I argue that we should focus on providing a simple, ubiquitous system that supports the "virtual teams" of healthcare workers (including GPs and specialists) who share the responsibility for looking after those with chronic illnesses. Of course, pathology, radiology and pharmacy providers are part of the "team".

The infrastructure would link with existing systems where possible, but could be used stand-alone via a simple browser interface. The important components required to support this are standards and infrastructure for identity management for consumers and practitioners and a ubiquitous and inexpensive telecommunications network.

It would aim to provide (at a minimum) a "live cross reference" between patients and practitioners, so that a practitioner could look up a patient and see which other practitioners have been or are currently involved with that patient, and how to contact them.

For instance, a GP would be able to see using an online browser (for one of their recently discharged patients) the clinical discharge summary (which hopefully will include pathology and medications information) and in addition, the fact that a community pharmacist has been scheduled for a visit next week, that there is a nurse visiting weekly for the next three weeks to manage wound care, and that meals are being delivered for the next three weeks.

I argue that practitioners knowing who else has been or is already involved is the first and most important step in providing decision support, and would go a long way towards realising the major sources of benefit:

1. Benefits from appropriate use resulting in service substitution
2. Better clinical decision support in:
- Prescribed medications
- Referrals
- Clinical ordering (pathology & imaging)
3. Electronic consultation substitution
4.Reduced rate of population chronic disease progression
5. Reduced hospital costs
6. More efficient community pharmacy processes
7. Improved medication adherence

Such basic infrastructure would help drive standardisation of systems that could link with it and provide a platform for more comprehensive sharing of detailed clinical information. For example, ideally, we would like the pathology results and medication lists to be "automagically" transferred between systems, but if the systems are not capable of this, surely it would be helpful to know who to contact to get the results?

Who knows, such information may be useful in coordinating healthcare activities at the start of life as well - but this is not my area of expertise.
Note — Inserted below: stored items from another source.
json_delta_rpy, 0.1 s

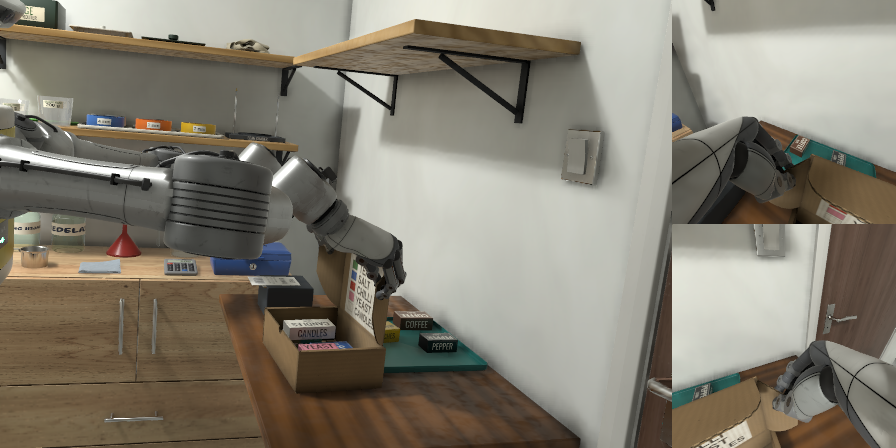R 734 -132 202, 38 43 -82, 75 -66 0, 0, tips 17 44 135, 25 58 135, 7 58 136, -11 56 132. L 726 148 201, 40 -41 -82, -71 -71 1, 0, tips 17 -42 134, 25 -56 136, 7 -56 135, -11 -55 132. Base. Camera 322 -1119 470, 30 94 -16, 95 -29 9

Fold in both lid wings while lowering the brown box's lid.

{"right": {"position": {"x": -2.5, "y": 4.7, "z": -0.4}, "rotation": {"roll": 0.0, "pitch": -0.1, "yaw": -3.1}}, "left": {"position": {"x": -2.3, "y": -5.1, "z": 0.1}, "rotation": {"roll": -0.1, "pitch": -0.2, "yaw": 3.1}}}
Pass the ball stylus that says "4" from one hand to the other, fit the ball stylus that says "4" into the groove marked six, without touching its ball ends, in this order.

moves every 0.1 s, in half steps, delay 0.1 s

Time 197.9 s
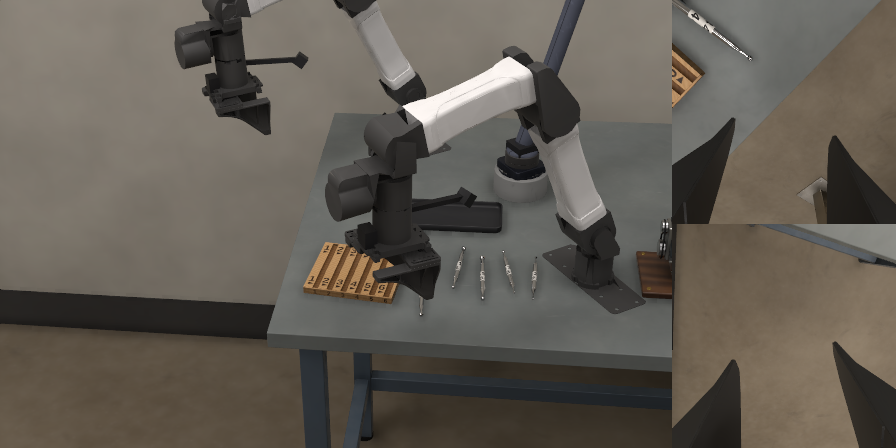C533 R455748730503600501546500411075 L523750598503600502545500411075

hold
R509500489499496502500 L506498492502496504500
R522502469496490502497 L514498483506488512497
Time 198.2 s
I will also really go out on a limb and say that such infrastructure would be useful in supporting the minority of otherwise healthy people who are unfortunate enough to require serious intervention from the healthcare system.

Have we missed anybody?

Anonymous said...

You claim that NEHTA has wrongly allocated ‘its resources and efforts’. That is a very big claim. Is it right, or is it wrong? It’s one or the other.

Most health informatics experts would say that you are right. Your claim begs the question, that, ‘if you are correct, how much time and how much money have been wasted, and more importantly who is responsible’?
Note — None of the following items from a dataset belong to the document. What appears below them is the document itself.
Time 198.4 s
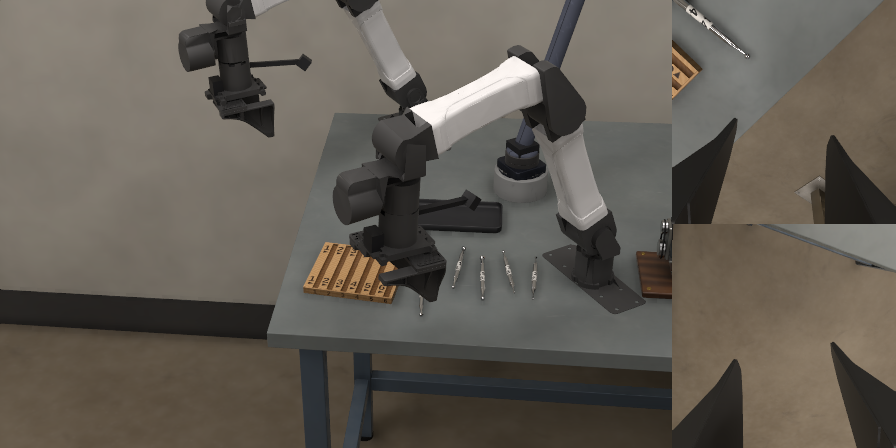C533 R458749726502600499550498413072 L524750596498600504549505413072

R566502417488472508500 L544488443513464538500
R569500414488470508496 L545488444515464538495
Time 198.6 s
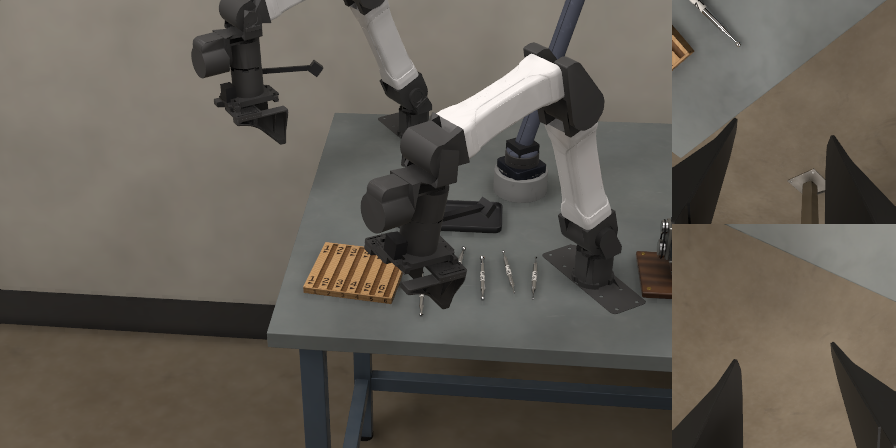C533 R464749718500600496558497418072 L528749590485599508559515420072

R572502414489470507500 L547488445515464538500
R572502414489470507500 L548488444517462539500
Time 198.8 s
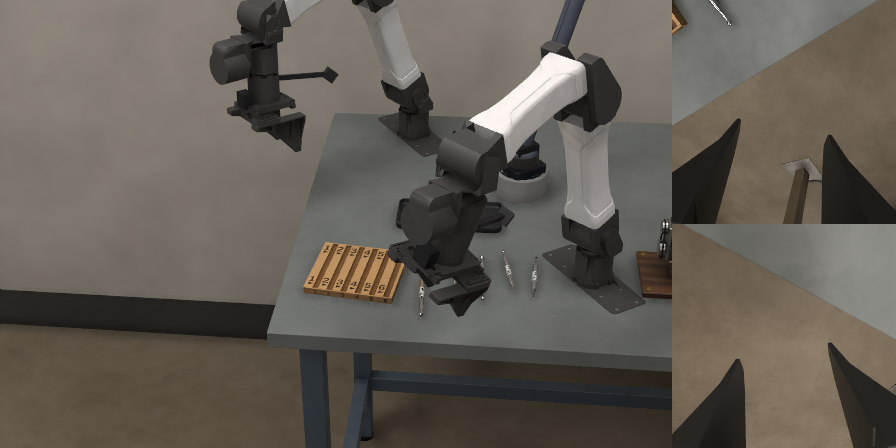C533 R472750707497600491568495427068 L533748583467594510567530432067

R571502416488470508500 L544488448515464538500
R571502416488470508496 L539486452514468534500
Your concern centres on “the lack of focus and standards setting for GP and Specialist Ambulatory Care / Office systems.” And your concerns are underpinned by your view that, “it is these systems which will have the biggest impact and benefit for our health system”.
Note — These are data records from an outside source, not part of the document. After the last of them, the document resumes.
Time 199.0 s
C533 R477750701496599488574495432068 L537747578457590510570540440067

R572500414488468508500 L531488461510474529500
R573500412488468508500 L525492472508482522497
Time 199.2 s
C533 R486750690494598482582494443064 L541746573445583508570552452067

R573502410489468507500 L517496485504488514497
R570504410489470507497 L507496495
Many of Australia’s best HealthIT experts have been saying exactly that, and for a very long time indeed. In other words an awful lot of people have been saying exactly what you are saying!

So this therefore begs the question, ‘did The Boston Consulting Group get it wrong’? Someone did.

If it wasn’t BCG then it had to be NEHTA, and that should surprise no-one.

I’d suggest it also explains why you and so many others who know what they are talking about have not been heard!